What must be done is to try to recognize all GEDCOM constructs and record the data as intended. If the construct as input is illegal, then maybe it can be translated to a legal construct. If not, maybe a custom tag can be used. If not, then turn it into a note.

Whatever is done, the data structures must be able to handle this flexibility. A very rigid structure requiring only certain types of records and fields and not allowing unknown records or unknown fields will have no place to put this data.

GEDCOM’s level/tag/value structure is actually very flexible and can handle just about anything. I plan to make use of it to contain the detail information about each record in the database.

Behold’s In-Memory Structures

Behold is already quite well set up to be converted to a file-based database. Its current structures include all the GEDCOM records and that already includes a place record and allows for custom records.

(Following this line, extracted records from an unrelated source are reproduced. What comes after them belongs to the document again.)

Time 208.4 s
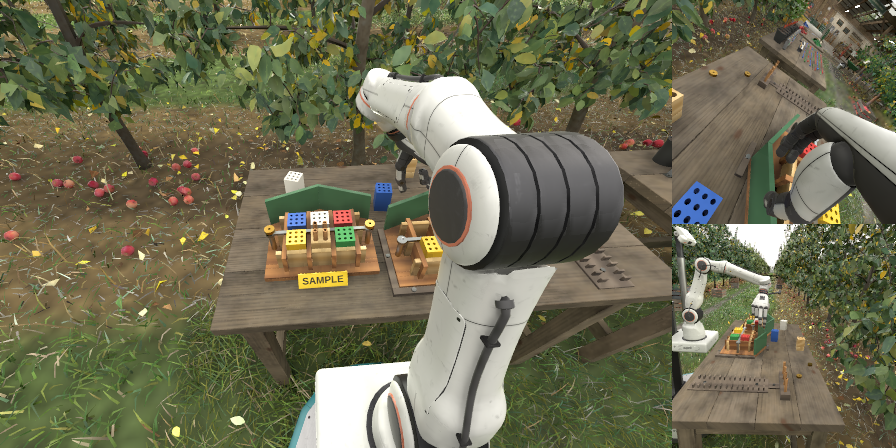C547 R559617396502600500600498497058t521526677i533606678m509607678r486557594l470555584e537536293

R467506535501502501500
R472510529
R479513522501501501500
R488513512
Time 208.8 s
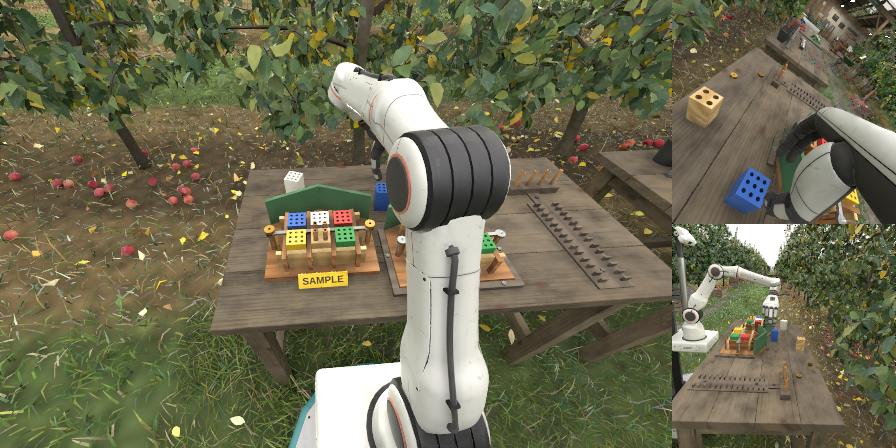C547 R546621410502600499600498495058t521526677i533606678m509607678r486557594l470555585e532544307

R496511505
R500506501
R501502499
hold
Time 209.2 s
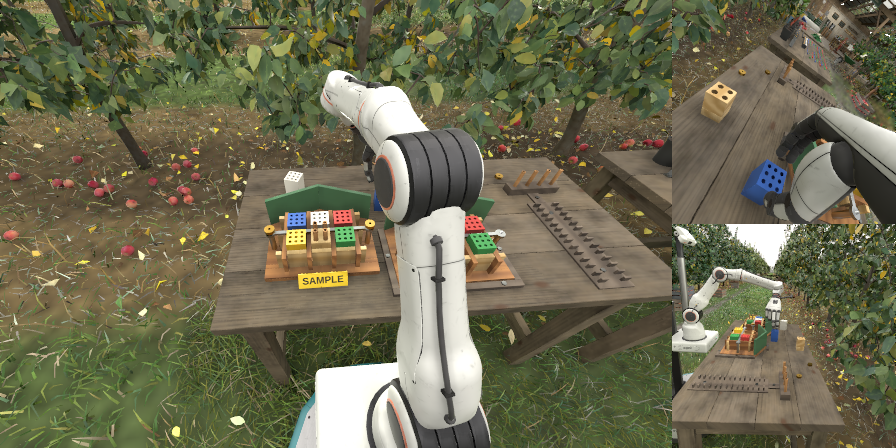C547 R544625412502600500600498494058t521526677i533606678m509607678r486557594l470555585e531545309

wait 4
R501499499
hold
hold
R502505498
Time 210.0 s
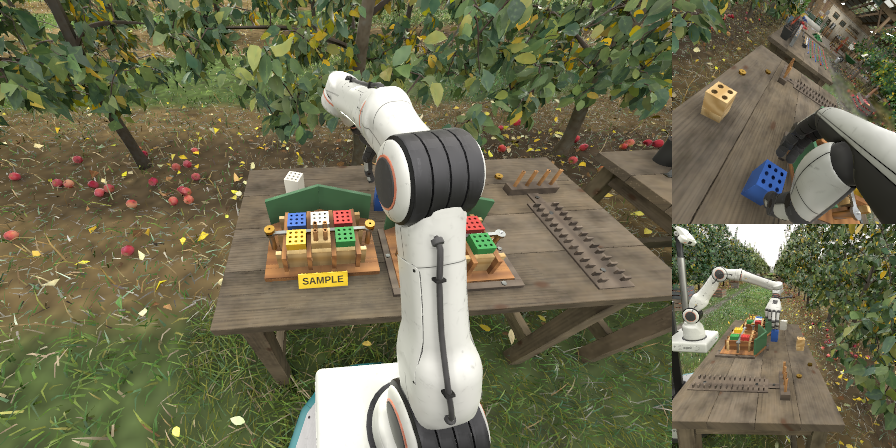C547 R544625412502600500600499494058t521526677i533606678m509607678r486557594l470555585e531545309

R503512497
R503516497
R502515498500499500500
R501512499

When I added Life Events into version 1.1, events suddenly took on new meaning. They were now not only linked to the individual or family, their place and their sources, but now they were also linked to all the people closely related to the individual. So I’ve come to realize that because the events are referenced so much, it will be better to make Event a top level record.

To generalize, I’m thinking I can collapse most record types into a single table because they have so much in common. My idea may change, but what follows is what I’m going to try to implement.

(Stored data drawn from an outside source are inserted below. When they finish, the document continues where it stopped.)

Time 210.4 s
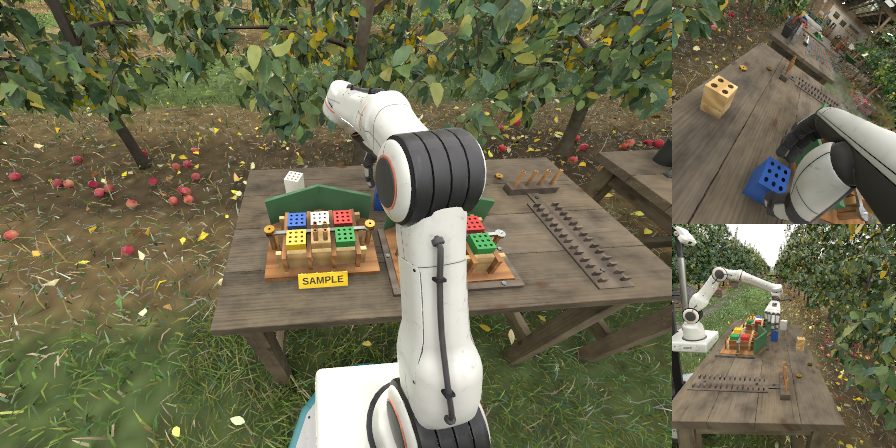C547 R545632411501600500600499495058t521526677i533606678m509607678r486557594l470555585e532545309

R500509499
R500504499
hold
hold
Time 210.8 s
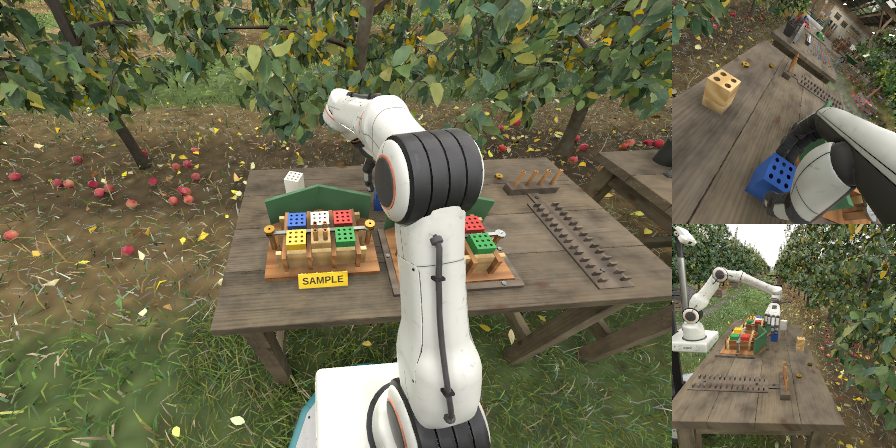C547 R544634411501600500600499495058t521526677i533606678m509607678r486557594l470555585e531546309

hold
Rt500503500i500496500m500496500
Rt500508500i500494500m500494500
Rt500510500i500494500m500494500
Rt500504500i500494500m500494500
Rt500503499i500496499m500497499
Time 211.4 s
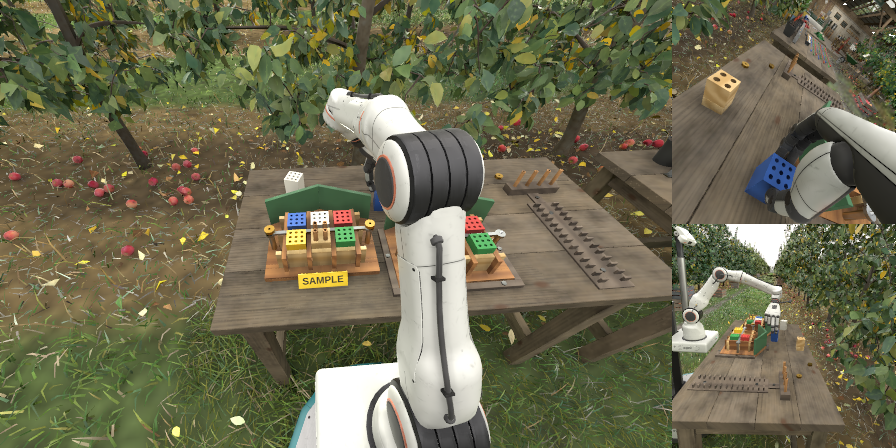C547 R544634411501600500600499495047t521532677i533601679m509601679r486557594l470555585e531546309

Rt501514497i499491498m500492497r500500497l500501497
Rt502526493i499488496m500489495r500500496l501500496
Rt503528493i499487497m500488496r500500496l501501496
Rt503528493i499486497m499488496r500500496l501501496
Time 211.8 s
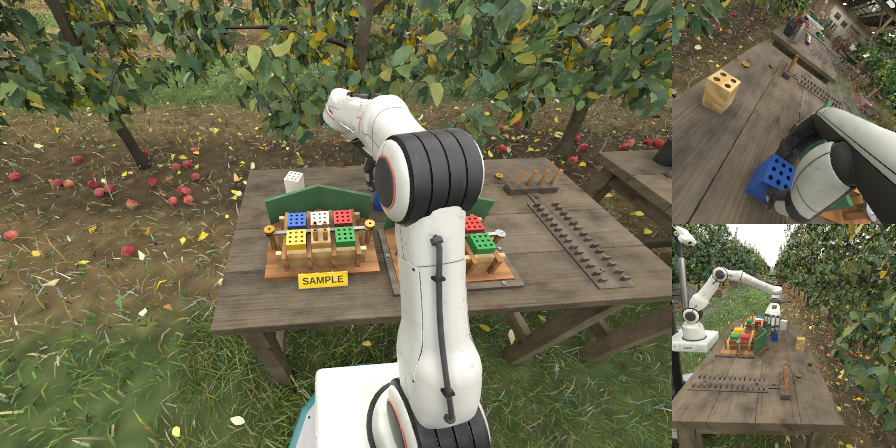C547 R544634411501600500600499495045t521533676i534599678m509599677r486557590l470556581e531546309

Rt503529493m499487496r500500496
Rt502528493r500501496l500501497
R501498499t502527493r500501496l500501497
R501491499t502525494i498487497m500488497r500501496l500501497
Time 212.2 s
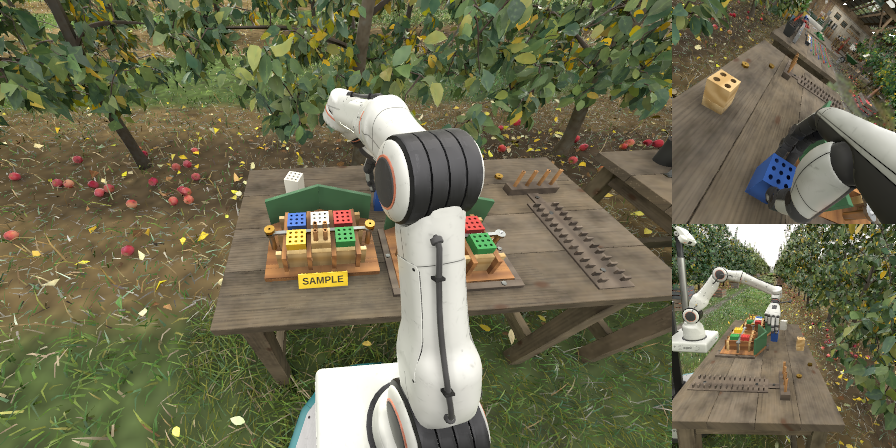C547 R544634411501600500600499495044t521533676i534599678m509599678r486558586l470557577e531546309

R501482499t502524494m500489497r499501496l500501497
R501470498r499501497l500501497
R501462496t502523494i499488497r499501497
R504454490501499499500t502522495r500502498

The main table will likely be something like this:

  1. ID – sequential index number
  2. Type – type of record, from:  INDI, FAM, PLAC, EVEN [TYPE], NOTE, SOUR, SREC, OBJ, RELA (relationship), GRP, TODO, DNA, …
  3. Name (of person, place, source, etc.)
  4. Filenum (the data file it is from)
  5. FileID (the ID of this record in its original file)
  6. Date
  7. Place ID
  8. Detail (in GEDCOM format)
  9. User Reference Number (for future use)
  10. Private (for future use)
  11. Changed date

There will also need to be some sort of a Partner/Parent/Children table linking people with their partners and people with their children and the partner start relationship event and the child birth/adoption/fostering events. I still have some thinking to do for this structure. But it will be based on the internal structure now in Behold and may look something like this:

  1. LinkType – type of link (to partner and/or family, to child and/or parents)
  2. Person ID
  3. Family ID
  4. Person Link Detail (in GEDCOM format)
  5. Family Link Detail (in GEDCOM format)
  6. Start Event ID
  7. Next Person ID (next partner or next child)
  8. Next Family ID (next family or next parents)

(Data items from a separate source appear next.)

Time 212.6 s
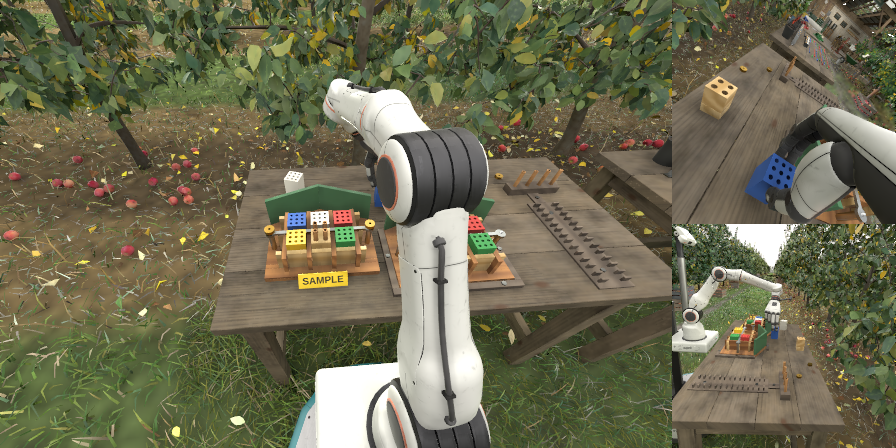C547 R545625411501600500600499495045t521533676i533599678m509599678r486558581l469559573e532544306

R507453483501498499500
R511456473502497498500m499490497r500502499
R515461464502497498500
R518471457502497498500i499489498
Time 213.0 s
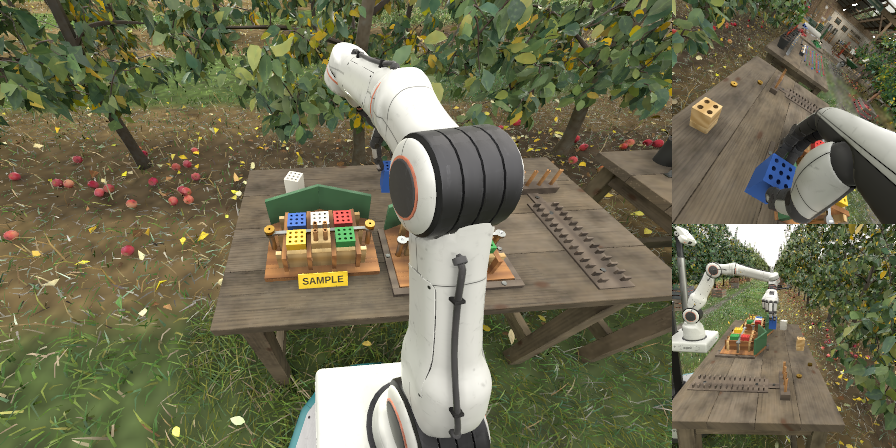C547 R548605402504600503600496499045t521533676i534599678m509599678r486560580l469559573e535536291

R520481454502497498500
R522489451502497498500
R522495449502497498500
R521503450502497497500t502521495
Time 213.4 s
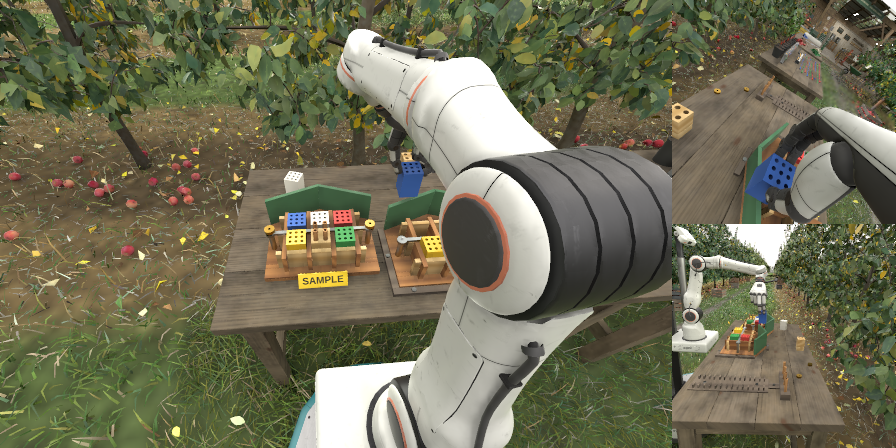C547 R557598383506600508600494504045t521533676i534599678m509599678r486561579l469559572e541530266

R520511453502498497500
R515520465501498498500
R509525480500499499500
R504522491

The rest of the tables will simply be combination of indexes to make everything work fast together, e.g.

  • Place index is:  ID (place), ID (non-place)
  • Source index is:  ID (source/source record), ID (anything) 
  • and a bunch of others

When I implement To-Do lists, I can connect it like I plan to the repository:

  • To-Do index is: ID (repository), ID (to-do)

Life events should be much easier to compute. I’ll have a table of relationships:

  • Person ID, Related Person ID, Relationship

and then the index of life events:

  • Person ID, Related Person ID, Event ID

You know. This could actually work out quite nicely. But we’ll see what happens. It is a process that once underway, evolves into what’s necessary.